Friday, August 5, 2011

A Fatal Beauty
Aug 1 2011


Obscenity, beauty, art
are not fixed.
They exist
in the eye of the beholder.
“I know it when I see it”*
you huff, dismissively,
the arbiter of boundary, and taste.

But some engineer, somewhere
   a squat rumpled man
with an ink-stained pocked, stubby hands
armed with calipers, and adjusted light 
has reduced beauty
to numbers.
The clarity of skin.
The width of her lips.
The distance
between Mona Lisa eyes.
The science of beauty
deals in absolutes.

A beautiful woman goes through life
with her own peculiar burden.
That she will be judged
and dismissed
as just a pretty face.
That she will struggle with trust 
by women, who are envious,
and men, who want an ornament
to make their rivals lust.
And that beauty always ends;
and then, with what will she be left?

I think my destiny was set
at birth 
the way temperament
emerges from the womb
fully formed.  
So reborn a million times over
I would make the same mistakes.
But if character is fate
then beauty can be fatal.

Because this beautiful woman
we wish to be, or wish for,
feels as flawed, and insecure
as her plain invisible sister.
She will live fast, and hard
and die far too young,
in the arms of a lover, an expensive car,
with the needle, fully plunged.
At least, that way
beauty does not fade.
She will be forever young,
unburdened by age
and disappointment.

Beautiful people
are not like you or me.
We feel entitled
to nothing.
While all they seek from the world
is trust 
to be loved
for the beauty
too few ever notice.

*A famous quote from U.S.  jurist Potter Stewart, over the definition of the word  in a landmark obscenity trial.


I managed to begin with the word “obscenity”:  a shameless attention-getter, if nothing else!

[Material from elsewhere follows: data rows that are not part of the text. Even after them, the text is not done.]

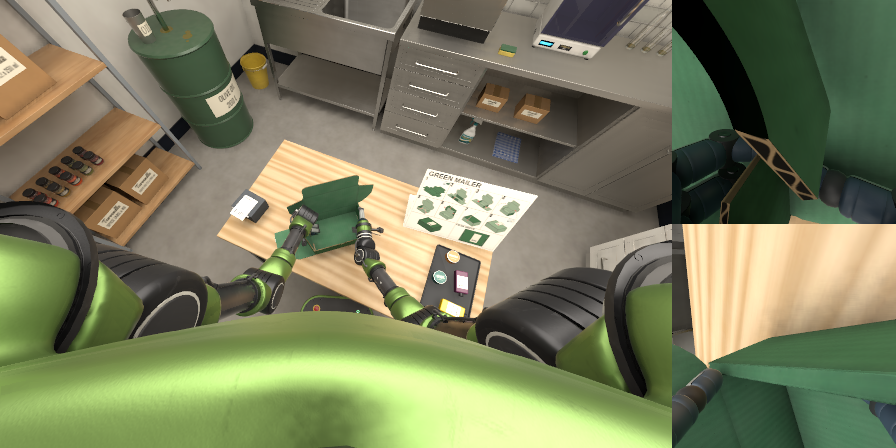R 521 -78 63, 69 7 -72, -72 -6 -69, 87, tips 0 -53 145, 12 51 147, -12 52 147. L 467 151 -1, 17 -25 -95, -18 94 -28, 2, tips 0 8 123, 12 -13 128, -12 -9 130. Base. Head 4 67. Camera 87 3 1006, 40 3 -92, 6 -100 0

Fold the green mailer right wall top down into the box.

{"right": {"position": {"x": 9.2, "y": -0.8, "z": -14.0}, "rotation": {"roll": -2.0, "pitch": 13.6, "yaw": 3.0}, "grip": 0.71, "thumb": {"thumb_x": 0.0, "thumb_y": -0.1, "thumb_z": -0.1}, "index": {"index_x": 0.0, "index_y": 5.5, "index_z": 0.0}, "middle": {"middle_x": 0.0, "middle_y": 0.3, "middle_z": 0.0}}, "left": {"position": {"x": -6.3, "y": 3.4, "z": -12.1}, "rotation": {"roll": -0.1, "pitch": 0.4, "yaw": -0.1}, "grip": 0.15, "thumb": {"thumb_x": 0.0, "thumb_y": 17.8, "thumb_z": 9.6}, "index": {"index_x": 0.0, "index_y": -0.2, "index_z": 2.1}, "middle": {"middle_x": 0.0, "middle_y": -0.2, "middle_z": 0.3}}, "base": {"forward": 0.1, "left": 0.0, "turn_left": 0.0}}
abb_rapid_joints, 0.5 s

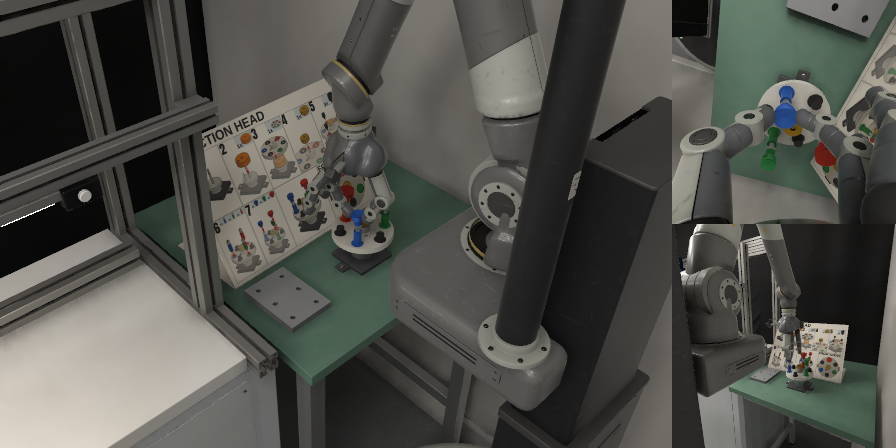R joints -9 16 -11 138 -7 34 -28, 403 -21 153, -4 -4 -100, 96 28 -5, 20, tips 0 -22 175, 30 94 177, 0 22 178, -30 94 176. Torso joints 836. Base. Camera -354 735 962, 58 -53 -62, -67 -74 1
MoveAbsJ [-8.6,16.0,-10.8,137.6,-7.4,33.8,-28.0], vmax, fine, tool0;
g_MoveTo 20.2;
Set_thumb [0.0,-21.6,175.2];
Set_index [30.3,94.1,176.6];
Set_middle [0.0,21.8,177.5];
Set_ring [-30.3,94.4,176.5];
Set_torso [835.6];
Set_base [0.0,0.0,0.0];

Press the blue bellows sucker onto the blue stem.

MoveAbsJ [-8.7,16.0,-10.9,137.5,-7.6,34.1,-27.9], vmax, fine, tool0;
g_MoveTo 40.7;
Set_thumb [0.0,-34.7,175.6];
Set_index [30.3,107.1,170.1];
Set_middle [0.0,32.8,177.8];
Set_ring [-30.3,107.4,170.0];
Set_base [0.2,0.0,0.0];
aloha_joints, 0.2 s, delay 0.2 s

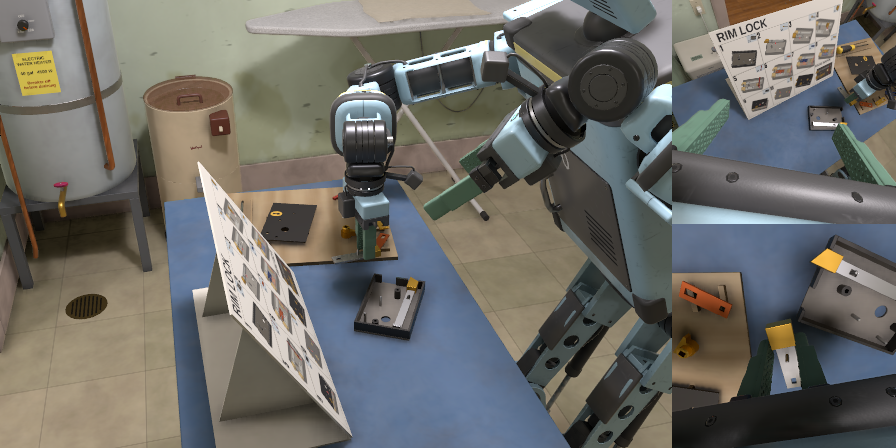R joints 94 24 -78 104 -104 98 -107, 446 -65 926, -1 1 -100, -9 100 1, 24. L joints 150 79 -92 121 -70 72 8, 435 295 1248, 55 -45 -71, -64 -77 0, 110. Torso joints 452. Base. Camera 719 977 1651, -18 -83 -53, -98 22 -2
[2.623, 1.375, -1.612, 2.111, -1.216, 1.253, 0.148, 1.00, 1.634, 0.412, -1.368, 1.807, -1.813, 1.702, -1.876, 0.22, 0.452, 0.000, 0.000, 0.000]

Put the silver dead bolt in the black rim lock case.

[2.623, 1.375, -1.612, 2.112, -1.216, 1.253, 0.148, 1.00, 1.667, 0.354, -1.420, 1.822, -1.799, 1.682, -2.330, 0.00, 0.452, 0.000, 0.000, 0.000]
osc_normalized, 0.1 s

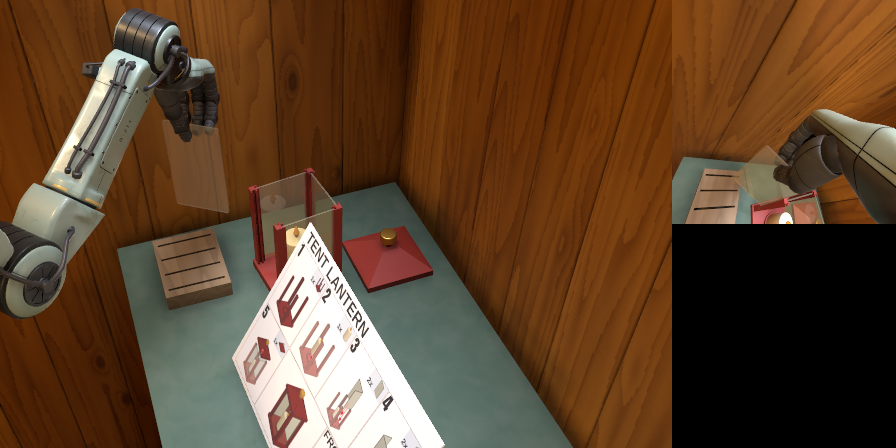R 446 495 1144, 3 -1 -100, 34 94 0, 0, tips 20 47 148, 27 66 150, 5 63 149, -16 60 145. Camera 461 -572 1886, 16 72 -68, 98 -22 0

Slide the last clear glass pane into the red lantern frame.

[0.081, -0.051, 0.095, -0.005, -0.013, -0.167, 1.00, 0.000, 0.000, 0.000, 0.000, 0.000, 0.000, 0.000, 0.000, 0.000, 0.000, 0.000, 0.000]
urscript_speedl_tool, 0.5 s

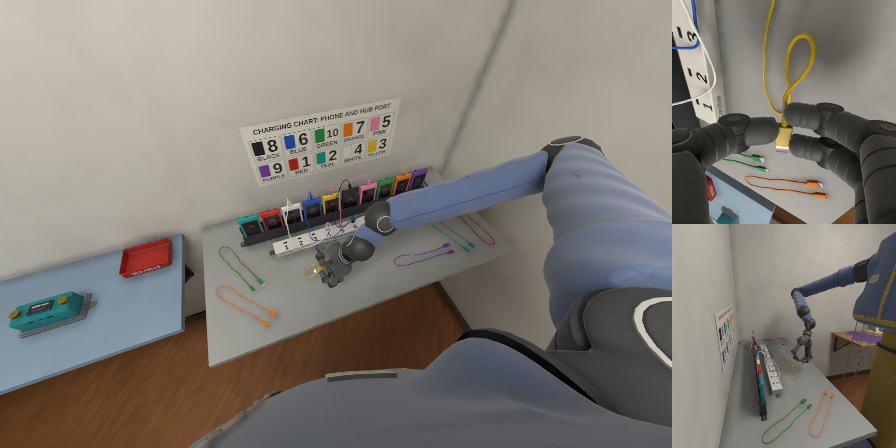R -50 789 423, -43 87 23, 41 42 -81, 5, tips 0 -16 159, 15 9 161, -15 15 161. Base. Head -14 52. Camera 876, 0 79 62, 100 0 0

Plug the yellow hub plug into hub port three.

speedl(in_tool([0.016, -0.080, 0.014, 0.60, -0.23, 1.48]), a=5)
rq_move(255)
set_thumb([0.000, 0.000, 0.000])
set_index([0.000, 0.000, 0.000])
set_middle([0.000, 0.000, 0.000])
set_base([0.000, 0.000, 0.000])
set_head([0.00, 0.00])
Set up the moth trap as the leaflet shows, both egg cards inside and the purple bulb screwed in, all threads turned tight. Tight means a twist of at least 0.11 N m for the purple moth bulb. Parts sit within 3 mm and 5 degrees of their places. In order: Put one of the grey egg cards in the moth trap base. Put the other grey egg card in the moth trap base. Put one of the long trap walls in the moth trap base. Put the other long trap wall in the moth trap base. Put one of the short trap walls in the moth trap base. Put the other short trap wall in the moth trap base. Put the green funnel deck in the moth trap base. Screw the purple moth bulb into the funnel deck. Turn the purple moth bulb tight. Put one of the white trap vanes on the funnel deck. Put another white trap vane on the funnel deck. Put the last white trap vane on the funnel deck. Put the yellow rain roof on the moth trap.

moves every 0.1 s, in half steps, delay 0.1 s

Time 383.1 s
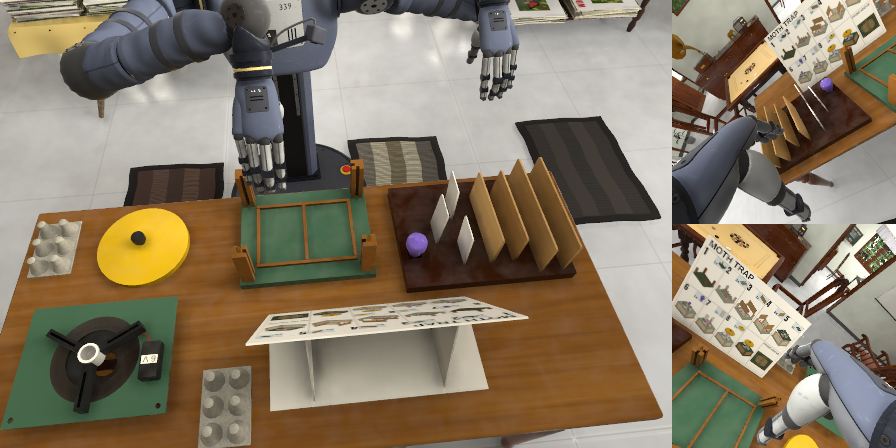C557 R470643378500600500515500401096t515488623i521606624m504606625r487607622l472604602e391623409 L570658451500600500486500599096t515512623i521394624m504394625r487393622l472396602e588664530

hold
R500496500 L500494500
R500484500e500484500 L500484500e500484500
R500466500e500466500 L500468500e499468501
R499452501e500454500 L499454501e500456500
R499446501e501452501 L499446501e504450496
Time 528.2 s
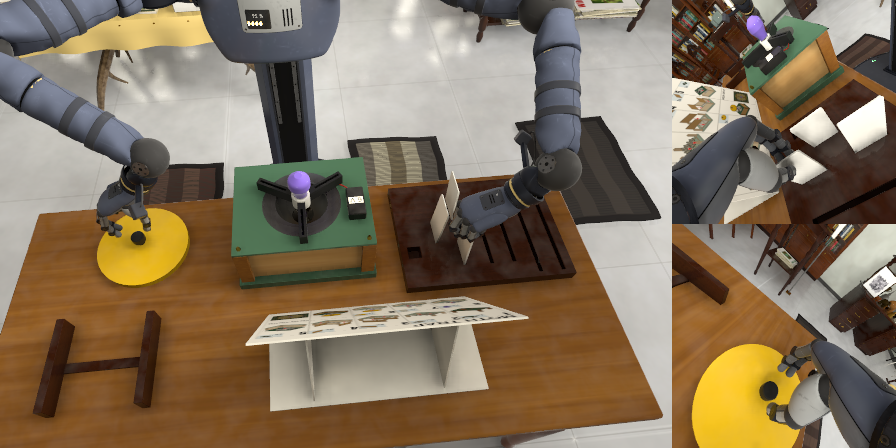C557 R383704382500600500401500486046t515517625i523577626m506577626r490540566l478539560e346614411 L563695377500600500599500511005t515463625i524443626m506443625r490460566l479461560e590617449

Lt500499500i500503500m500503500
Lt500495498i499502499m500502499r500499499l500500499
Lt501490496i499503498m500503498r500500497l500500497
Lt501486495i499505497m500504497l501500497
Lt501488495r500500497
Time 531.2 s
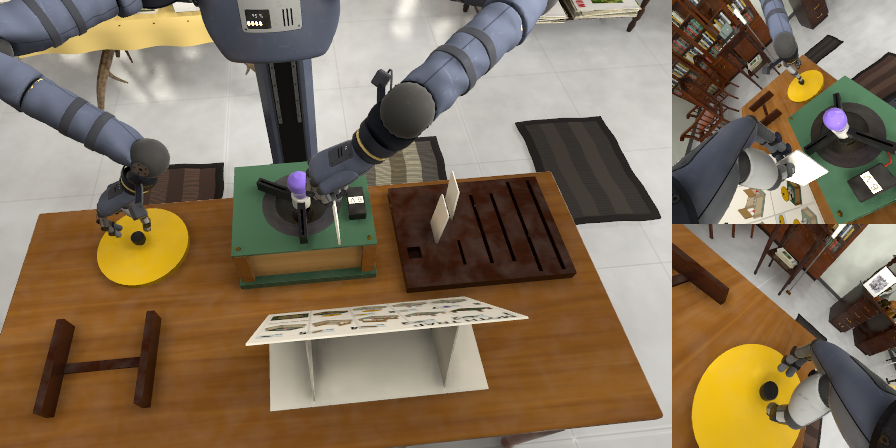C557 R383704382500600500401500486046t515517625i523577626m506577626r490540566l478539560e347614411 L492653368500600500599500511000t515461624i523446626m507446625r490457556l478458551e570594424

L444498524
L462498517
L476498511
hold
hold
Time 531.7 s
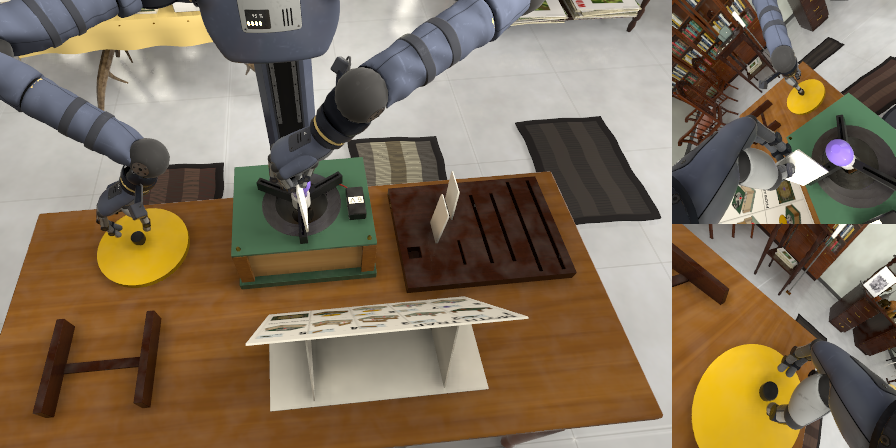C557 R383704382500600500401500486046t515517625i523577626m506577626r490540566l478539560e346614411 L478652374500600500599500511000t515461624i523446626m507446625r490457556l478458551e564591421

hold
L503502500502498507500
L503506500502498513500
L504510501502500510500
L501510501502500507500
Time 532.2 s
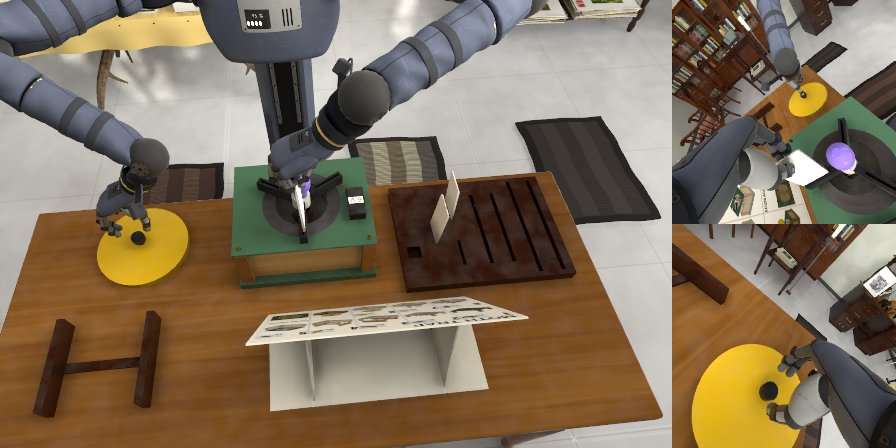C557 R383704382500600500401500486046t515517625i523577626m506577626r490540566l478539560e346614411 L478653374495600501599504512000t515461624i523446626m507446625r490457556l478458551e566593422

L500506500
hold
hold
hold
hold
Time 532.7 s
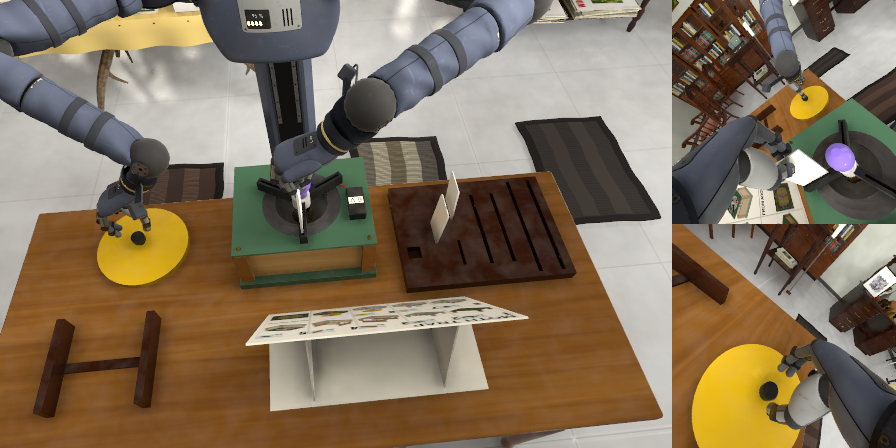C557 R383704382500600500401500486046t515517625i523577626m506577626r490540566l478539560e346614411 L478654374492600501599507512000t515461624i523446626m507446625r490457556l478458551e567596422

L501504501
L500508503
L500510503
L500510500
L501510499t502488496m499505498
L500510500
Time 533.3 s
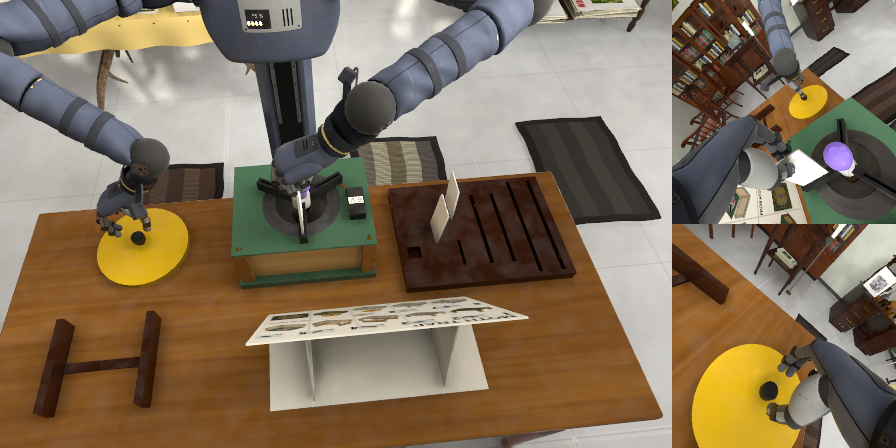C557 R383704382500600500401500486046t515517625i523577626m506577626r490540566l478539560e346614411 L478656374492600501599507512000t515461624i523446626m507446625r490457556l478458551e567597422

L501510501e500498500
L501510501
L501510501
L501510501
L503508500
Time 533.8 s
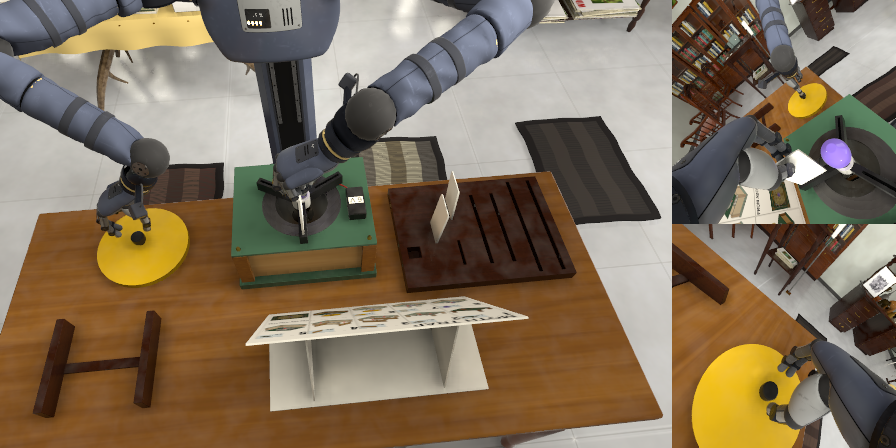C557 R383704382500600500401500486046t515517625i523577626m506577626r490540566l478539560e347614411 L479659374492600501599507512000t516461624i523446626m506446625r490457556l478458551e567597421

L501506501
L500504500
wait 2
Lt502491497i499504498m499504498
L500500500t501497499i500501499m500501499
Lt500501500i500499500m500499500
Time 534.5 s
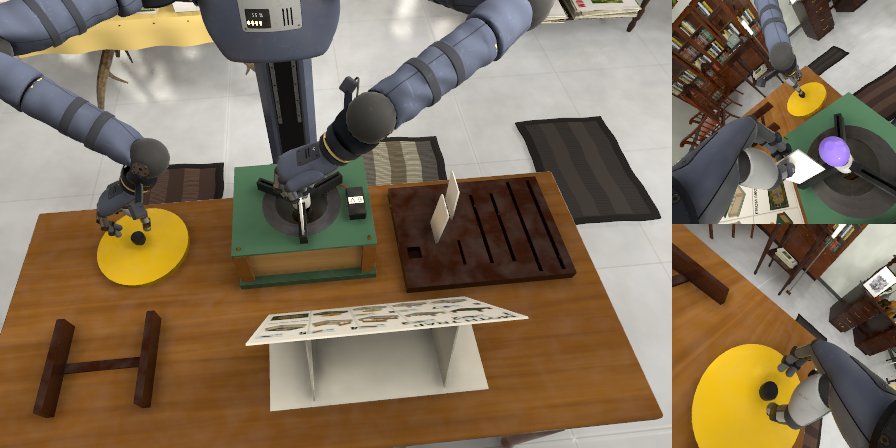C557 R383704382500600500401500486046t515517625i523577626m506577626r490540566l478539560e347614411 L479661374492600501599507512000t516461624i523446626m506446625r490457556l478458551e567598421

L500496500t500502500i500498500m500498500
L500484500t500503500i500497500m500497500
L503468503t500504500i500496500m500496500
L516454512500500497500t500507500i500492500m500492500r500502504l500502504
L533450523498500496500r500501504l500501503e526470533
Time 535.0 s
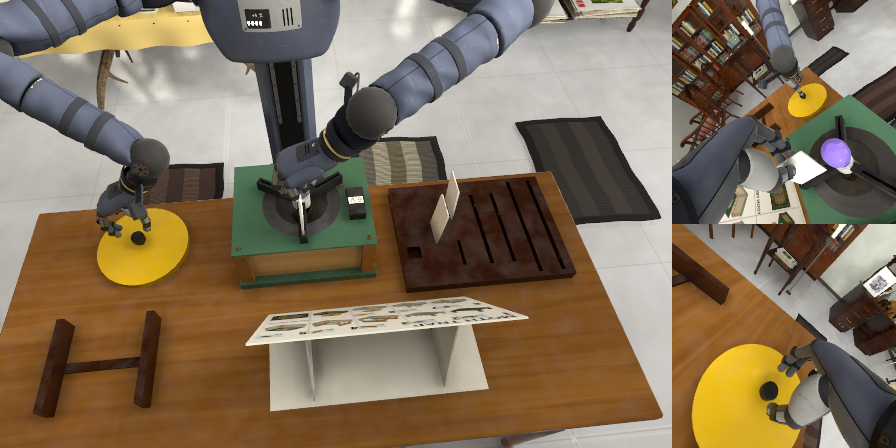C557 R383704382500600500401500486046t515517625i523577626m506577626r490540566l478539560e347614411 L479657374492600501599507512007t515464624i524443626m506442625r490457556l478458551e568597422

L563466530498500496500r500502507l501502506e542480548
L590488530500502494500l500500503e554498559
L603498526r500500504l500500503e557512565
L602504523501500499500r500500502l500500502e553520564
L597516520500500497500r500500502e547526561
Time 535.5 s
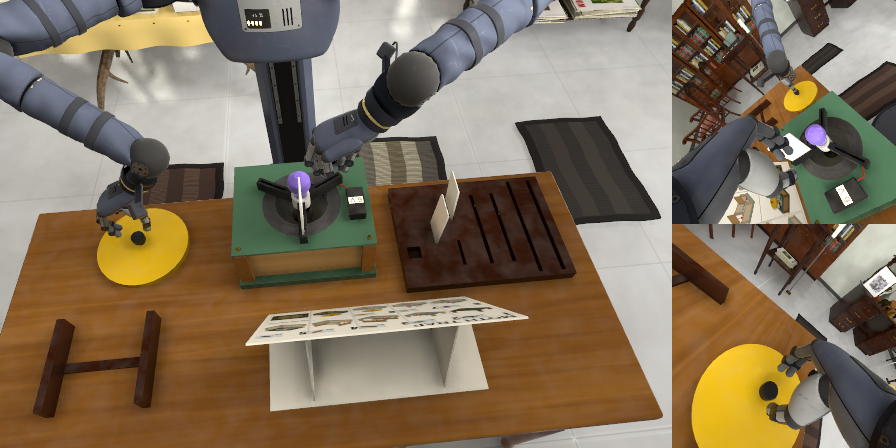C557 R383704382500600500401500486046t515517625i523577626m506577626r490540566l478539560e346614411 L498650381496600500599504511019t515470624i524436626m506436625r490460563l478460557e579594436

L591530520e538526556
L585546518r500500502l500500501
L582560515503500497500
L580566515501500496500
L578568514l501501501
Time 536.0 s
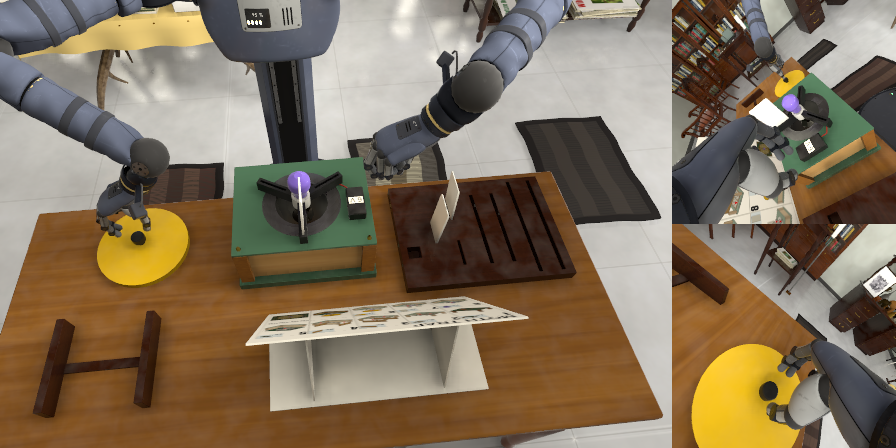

This poem came about as the confluence of several streams.  The most immediate current was a brief review of a recently released book entitled The Fatal Gift of Beauty.

Other than that, I’ve written recently about the Mona Lisa, as well as about the definition of art.

I heard some blowhards self-righteously pontificating on obscenity.

I’ve been reading about facial recognition software, as well as the quantification of beauty by symmetry and proportion.

Some time ago, I wrote a beautiful woman with these ideas about the burden of beauty; but never managed to include this in a poem.

As well, I’ve often reflected on the pronouncement that “character is destiny” (attributed to Heroclitus, a Greek philosopher of the 5th century BC):  not that I believe in predestination, or in any kind of supernatural fate; but I do believe in the power of the accident of birth — a kind of biological determinism, if you will.

And finally, another pretty young rock star died at the age of 27 (an age that, in rock star deaths, seems to have assumed mystic proportions). In retrospect, her end seems to have been inevitable. And so, as the iconic lyrics have it, “she will be forever young”.  A kind of consolation, perhaps.

In the end, the poem becomes a bit precious:  inner beauty, and all that. But what the hell. Because it really can be hard to see, when you’re blinded by the outer kind. or basking in its reflected glory.